Four days later, police allege, Escobar beat 39-year-old San Gabriel resident Steven Ray Cruze Jr. to death as he slept under the Santa Monica Pier after an overnight fishing trip.
On Wednesday, Los Angeles police officials also revealed the existence of an eighth victim who was battered near Sawtelle and Venice boulevards on Sept. 22. The victim, who was homeless, was struck in the head with bolt cutters, Capt. Billy Hayes of the LAPD’s Robbery-Homicide Division said.
Despite fears that someone was specifically trying to hurt members of the area’s sprawling homeless population, investigators believe Escobar was targeting people who appeared to be isolated so he could rob them.
A review of state and federal court records in Texas showed Escobar was no stranger to a courtroom, facing arrest multiple times from 1992 to 2018.
Many of Escobar’s court appearances involved his immigration status. Despite his past removals from the country, Escobar was granted an appeal of his deportation order in December 2016 and released from federal custody in January of last year, according to ICE, which did not respond to inquires about the nature of his appeal or other questions posed by The Times on Wednesday.
On Tuesday, the Los Angeles Police Department said Escobar had been deported but was allowed to reenter the country on an asylum claim, though police did not know when or why. Court records relating to asylum cases are not open to the public.

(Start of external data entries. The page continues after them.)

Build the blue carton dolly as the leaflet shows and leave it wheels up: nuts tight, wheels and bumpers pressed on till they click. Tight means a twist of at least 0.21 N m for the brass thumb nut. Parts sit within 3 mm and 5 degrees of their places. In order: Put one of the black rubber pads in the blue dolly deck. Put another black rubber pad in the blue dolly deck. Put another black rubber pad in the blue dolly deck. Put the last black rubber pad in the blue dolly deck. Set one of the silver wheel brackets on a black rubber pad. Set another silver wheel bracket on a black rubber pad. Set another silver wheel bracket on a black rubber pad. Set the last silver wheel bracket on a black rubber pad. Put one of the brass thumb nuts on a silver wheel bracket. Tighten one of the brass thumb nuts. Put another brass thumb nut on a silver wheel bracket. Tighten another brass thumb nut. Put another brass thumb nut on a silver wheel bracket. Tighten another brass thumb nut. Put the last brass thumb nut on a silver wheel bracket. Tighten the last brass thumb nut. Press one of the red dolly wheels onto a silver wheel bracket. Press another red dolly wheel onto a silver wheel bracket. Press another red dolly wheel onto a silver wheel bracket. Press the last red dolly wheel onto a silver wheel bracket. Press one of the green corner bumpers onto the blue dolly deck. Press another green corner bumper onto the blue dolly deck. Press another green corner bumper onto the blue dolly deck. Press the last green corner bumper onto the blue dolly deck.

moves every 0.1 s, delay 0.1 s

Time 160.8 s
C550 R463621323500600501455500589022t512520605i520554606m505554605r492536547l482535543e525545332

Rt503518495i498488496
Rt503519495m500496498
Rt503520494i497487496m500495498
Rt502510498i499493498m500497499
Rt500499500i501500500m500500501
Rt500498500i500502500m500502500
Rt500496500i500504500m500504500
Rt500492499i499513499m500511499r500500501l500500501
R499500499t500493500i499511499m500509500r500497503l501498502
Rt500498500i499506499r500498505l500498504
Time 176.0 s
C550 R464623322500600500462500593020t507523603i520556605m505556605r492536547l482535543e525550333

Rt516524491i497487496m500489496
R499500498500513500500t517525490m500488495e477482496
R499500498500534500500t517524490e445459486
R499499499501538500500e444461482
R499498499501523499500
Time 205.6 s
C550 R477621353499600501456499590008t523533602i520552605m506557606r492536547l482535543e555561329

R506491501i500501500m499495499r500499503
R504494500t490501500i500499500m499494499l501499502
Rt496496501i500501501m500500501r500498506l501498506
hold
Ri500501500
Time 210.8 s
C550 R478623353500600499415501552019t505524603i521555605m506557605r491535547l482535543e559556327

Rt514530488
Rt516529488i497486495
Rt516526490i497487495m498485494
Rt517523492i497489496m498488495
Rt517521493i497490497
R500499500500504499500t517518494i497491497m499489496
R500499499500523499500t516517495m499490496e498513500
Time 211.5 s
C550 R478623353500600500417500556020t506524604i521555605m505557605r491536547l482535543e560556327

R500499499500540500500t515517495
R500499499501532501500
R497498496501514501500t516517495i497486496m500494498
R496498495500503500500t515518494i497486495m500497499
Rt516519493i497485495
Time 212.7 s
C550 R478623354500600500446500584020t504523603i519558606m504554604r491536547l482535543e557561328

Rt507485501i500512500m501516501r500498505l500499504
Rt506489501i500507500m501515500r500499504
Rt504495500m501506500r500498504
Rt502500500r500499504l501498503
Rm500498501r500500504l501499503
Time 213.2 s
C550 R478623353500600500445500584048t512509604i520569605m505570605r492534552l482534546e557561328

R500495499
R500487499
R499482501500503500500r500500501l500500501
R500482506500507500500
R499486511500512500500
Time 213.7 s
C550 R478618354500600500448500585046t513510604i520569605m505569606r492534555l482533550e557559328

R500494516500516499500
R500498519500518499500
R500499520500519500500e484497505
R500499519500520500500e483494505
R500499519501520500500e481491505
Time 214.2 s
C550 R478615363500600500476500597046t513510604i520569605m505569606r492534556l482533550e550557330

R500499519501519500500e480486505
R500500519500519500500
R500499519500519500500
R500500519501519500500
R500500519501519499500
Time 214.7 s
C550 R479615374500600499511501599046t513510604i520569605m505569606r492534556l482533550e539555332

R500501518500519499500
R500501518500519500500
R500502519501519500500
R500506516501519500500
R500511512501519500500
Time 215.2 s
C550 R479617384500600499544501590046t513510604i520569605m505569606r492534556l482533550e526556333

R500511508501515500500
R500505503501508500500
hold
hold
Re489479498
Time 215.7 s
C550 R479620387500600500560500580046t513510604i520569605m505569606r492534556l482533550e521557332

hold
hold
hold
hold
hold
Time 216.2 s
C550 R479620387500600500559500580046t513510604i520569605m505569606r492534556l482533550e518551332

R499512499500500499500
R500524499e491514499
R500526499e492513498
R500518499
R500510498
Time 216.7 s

Records also show that Escobar was diagnosed with schizophrenia in 2001 and spent time in the Harris County Psychiatric Center in Houston. Hector A. Casas, an assistant public defender who was representing Escobar at the time, told a judge that jail staff had reported his client may have been “suffering from a mental disease or defect.”
A judge ordered a hearing on Escobar’s competency at the time, but the records were sealed. Casas did not respond to requests for comment Wednesday.
Escobar was convicted of burglary and sentenced to five years in prison in 1995. According to a 2007 complaint filed in Brownsville, Texas, Escobar claimed he was a U.S. citizen born in Houston when trying to cross the border but later admitted he was a citizen of El Salvador.
The pattern repeated in 2012, according to court records. At that time, Casas raised the question of Escobar’s prior diagnosis of schizophrenia. A judge transferred him to a prison medical facility in Springfield, Mo., but all reports on his mental health were sealed. Escobar was returned to Brownsville in October 2013 and sentenced to two years in federal prison.
ICE said Escobar illegally reentered the country once again in 2016 before being granted the appeal of his deportation order.
Connie Williams, a Houston-based defense attorney who represented Escobar against trespassing and misdemeanor assault allegations this year, said he was shocked by the vicious nature of the crimes of which Escobar is accused.
”He didn’t appear to be a violent person,” Williams said. “Sometimes you get clients that will go into rages. He never did anything like that.”